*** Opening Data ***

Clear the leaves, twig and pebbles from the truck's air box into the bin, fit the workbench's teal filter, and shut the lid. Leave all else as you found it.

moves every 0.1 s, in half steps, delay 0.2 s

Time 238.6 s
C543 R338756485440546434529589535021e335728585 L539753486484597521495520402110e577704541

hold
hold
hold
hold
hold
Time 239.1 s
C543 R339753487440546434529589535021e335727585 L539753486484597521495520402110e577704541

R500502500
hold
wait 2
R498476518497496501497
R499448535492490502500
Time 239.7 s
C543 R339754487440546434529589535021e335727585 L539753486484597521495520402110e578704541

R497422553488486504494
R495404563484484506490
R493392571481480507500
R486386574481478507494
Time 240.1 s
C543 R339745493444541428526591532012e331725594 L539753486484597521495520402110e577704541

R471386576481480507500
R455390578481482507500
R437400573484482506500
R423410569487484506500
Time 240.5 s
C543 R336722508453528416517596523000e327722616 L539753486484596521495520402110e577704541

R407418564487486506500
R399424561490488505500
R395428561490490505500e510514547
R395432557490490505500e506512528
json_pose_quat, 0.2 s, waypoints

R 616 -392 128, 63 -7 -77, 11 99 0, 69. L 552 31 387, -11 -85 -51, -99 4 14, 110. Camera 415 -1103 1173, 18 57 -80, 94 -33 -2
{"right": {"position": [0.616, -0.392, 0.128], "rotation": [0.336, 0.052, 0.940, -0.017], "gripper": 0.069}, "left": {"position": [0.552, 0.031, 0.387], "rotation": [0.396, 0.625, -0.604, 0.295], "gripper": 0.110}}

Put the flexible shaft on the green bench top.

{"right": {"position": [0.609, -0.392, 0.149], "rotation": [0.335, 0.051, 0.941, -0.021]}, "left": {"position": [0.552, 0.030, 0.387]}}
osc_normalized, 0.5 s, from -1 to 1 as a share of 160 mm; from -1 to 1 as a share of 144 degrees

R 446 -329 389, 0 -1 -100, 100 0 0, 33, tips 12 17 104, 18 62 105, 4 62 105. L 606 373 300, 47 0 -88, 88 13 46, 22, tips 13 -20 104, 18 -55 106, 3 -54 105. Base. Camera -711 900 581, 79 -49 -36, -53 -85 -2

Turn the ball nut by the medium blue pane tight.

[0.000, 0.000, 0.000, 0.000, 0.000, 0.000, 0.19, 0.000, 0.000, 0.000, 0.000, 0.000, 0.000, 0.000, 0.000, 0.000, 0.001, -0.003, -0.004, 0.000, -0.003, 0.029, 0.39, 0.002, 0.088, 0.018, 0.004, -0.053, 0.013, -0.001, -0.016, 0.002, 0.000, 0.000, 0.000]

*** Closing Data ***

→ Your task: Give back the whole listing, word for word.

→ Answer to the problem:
Clear the leaves, twig and pebbles from the truck's air box into the bin, fit the workbench's teal filter, and shut the lid. Leave all else as you found it.

moves every 0.1 s, in half steps, delay 0.2 s

Time 238.6 s
C543 R338756485440546434529589535021e335728585 L539753486484597521495520402110e577704541

hold
hold
hold
hold
hold
Time 239.1 s
C543 R339753487440546434529589535021e335727585 L539753486484597521495520402110e577704541

R500502500
hold
wait 2
R498476518497496501497
R499448535492490502500
Time 239.7 s
C543 R339754487440546434529589535021e335727585 L539753486484597521495520402110e578704541

R497422553488486504494
R495404563484484506490
R493392571481480507500
R486386574481478507494
Time 240.1 s
C543 R339745493444541428526591532012e331725594 L539753486484597521495520402110e577704541

R471386576481480507500
R455390578481482507500
R437400573484482506500
R423410569487484506500
Time 240.5 s
C543 R336722508453528416517596523000e327722616 L539753486484596521495520402110e577704541

R407418564487486506500
R399424561490488505500
R395428561490490505500e510514547
R395432557490490505500e506512528
json_pose_quat, 0.2 s, waypoints

R 616 -392 128, 63 -7 -77, 11 99 0, 69. L 552 31 387, -11 -85 -51, -99 4 14, 110. Camera 415 -1103 1173, 18 57 -80, 94 -33 -2
{"right": {"position": [0.616, -0.392, 0.128], "rotation": [0.336, 0.052, 0.940, -0.017], "gripper": 0.069}, "left": {"position": [0.552, 0.031, 0.387], "rotation": [0.396, 0.625, -0.604, 0.295], "gripper": 0.110}}

Put the flexible shaft on the green bench top.

{"right": {"position": [0.609, -0.392, 0.149], "rotation": [0.335, 0.051, 0.941, -0.021]}, "left": {"position": [0.552, 0.030, 0.387]}}
osc_normalized, 0.5 s, from -1 to 1 as a share of 160 mm; from -1 to 1 as a share of 144 degrees

R 446 -329 389, 0 -1 -100, 100 0 0, 33, tips 12 17 104, 18 62 105, 4 62 105. L 606 373 300, 47 0 -88, 88 13 46, 22, tips 13 -20 104, 18 -55 106, 3 -54 105. Base. Camera -711 900 581, 79 -49 -36, -53 -85 -2

Turn the ball nut by the medium blue pane tight.

[0.000, 0.000, 0.000, 0.000, 0.000, 0.000, 0.19, 0.000, 0.000, 0.000, 0.000, 0.000, 0.000, 0.000, 0.000, 0.000, 0.001, -0.003, -0.004, 0.000, -0.003, 0.029, 0.39, 0.002, 0.088, 0.018, 0.004, -0.053, 0.013, -0.001, -0.016, 0.002, 0.000, 0.000, 0.000]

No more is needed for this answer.